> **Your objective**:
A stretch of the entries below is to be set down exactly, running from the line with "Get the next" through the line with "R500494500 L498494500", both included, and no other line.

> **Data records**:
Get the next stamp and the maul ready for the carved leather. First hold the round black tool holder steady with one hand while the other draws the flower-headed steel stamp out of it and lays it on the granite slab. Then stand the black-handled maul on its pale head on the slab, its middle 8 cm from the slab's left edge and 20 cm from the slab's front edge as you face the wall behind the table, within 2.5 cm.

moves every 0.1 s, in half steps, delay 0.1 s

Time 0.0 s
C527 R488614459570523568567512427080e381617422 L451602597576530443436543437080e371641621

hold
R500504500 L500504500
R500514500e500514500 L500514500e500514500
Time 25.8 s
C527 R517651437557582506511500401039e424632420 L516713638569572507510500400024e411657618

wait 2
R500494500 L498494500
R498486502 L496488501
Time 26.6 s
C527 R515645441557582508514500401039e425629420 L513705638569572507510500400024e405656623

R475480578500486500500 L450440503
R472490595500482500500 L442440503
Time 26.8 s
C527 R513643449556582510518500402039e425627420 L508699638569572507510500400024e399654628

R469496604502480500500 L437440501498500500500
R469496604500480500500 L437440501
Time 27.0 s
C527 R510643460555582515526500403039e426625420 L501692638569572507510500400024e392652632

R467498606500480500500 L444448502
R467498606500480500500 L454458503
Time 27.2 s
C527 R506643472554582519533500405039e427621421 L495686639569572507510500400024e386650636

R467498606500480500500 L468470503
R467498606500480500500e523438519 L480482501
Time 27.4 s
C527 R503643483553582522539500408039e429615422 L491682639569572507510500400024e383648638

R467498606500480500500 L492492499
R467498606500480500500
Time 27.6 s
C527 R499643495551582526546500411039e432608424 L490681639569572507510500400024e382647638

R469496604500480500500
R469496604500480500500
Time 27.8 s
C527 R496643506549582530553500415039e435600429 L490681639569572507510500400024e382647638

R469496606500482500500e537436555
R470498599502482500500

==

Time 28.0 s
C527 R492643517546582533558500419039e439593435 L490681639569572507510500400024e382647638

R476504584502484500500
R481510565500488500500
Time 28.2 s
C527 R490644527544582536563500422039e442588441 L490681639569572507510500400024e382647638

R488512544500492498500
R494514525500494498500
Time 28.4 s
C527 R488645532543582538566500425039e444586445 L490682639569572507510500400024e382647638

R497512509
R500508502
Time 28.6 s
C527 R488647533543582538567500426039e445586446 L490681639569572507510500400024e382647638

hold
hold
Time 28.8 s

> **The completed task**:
Get the next stamp and the maul ready for the carved leather. First hold the round black tool holder steady with one hand while the other draws the flower-headed steel stamp out of it and lays it on the granite slab. Then stand the black-handled maul on its pale head on the slab, its middle 8 cm from the slab's left edge and 20 cm from the slab's front edge as you face the wall behind the table, within 2.5 cm.

moves every 0.1 s, in half steps, delay 0.1 s

Time 0.0 s
C527 R488614459570523568567512427080e381617422 L451602597576530443436543437080e371641621

hold
R500504500 L500504500
R500514500e500514500 L500514500e500514500
Time 25.8 s
C527 R517651437557582506511500401039e424632420 L516713638569572507510500400024e411657618

wait 2
R500494500 L498494500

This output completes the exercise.